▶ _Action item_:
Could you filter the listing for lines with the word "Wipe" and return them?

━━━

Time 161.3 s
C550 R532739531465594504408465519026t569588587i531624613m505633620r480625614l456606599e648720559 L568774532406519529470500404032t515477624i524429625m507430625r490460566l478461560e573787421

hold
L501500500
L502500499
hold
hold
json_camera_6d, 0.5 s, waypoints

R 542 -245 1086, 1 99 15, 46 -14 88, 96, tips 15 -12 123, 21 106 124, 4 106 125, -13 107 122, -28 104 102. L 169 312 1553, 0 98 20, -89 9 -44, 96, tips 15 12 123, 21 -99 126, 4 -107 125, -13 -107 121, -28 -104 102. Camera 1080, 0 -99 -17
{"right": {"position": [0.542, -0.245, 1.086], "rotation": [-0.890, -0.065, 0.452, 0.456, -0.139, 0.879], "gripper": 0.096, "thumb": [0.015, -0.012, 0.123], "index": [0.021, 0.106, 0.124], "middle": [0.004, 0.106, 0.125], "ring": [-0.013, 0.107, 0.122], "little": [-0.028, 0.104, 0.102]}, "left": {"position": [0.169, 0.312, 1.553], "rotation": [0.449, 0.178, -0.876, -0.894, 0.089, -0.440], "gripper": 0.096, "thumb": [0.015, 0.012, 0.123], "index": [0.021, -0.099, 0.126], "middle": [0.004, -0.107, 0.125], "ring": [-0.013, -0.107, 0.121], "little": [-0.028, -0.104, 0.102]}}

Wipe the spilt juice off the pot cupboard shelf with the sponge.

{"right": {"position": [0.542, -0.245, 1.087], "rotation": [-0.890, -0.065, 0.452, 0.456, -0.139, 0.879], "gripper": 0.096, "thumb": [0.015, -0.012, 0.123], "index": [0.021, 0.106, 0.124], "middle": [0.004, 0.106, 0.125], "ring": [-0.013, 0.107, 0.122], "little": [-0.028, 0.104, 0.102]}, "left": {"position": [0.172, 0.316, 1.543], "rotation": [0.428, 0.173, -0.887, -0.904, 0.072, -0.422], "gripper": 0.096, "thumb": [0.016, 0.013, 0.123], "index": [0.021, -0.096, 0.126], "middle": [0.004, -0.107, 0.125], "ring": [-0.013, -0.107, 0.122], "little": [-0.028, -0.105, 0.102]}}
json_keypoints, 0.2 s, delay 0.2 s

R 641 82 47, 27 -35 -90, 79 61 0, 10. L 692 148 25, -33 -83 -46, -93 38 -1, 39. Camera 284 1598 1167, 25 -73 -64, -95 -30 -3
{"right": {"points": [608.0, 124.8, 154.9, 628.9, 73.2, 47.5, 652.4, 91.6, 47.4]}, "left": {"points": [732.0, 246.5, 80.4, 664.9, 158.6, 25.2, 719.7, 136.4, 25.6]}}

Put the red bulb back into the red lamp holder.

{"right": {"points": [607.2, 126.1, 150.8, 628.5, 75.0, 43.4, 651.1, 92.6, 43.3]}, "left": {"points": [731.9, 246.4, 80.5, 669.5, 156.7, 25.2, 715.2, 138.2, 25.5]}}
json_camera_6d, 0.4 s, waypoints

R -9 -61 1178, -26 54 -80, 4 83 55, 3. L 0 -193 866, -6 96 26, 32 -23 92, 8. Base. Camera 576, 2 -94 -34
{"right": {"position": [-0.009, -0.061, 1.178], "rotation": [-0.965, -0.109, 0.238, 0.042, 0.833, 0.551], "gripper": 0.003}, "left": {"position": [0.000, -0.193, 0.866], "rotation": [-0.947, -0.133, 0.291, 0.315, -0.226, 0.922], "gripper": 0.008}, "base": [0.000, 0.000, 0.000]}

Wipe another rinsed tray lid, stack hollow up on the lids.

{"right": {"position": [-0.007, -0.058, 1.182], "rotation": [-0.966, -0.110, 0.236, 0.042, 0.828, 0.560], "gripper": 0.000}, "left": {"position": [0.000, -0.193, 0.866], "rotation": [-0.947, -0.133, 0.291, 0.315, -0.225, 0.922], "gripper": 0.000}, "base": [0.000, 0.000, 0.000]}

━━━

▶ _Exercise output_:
Wipe the spilt juice off the pot cupboard shelf with the sponge.
Wipe another rinsed tray lid, stack hollow up on the lids.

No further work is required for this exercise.